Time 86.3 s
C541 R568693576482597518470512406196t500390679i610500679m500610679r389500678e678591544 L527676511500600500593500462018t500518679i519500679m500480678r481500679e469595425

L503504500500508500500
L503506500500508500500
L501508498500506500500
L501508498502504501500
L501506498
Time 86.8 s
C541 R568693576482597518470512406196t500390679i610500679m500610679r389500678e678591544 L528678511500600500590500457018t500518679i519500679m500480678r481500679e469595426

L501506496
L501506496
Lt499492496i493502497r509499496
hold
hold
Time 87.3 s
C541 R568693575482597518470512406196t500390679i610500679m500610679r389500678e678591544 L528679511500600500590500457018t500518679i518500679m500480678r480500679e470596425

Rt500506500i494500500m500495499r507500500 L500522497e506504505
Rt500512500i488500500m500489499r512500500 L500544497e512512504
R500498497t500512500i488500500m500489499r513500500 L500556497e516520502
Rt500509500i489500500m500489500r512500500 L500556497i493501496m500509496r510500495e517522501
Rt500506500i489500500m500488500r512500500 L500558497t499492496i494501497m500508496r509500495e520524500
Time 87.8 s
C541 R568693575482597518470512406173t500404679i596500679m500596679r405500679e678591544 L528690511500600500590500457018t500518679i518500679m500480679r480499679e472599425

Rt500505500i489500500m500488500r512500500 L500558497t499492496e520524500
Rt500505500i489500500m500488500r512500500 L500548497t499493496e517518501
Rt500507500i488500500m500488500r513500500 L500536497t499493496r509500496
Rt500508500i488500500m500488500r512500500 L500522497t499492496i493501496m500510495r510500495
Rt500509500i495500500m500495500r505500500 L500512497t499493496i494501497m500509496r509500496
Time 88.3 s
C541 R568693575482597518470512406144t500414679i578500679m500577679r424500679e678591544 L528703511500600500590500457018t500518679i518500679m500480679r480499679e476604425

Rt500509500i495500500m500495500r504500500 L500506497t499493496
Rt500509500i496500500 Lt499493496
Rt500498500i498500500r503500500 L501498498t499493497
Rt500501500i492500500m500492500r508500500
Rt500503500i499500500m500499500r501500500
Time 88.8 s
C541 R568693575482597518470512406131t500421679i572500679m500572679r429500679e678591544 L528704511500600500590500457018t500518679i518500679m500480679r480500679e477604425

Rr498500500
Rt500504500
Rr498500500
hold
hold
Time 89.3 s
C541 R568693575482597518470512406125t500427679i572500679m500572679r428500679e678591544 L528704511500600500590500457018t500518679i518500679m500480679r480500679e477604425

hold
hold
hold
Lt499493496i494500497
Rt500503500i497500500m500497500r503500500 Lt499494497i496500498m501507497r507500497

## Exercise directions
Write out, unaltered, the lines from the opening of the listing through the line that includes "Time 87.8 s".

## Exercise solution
Time 86.3 s
C541 R568693576482597518470512406196t500390679i610500679m500610679r389500678e678591544 L527676511500600500593500462018t500518679i519500679m500480678r481500679e469595425

L503504500500508500500
L503506500500508500500
L501508498500506500500
L501508498502504501500
L501506498
Time 86.8 s
C541 R568693576482597518470512406196t500390679i610500679m500610679r389500678e678591544 L528678511500600500590500457018t500518679i519500679m500480678r481500679e469595426

L501506496
L501506496
Lt499492496i493502497r509499496
hold
hold
Time 87.3 s
C541 R568693575482597518470512406196t500390679i610500679m500610679r389500678e678591544 L528679511500600500590500457018t500518679i518500679m500480678r480500679e470596425

Rt500506500i494500500m500495499r507500500 L500522497e506504505
Rt500512500i488500500m500489499r512500500 L500544497e512512504
R500498497t500512500i488500500m500489499r513500500 L500556497e516520502
Rt500509500i489500500m500489500r512500500 L500556497i493501496m500509496r510500495e517522501
Rt500506500i489500500m500488500r512500500 L500558497t499492496i494501497m500508496r509500495e520524500
Time 87.8 s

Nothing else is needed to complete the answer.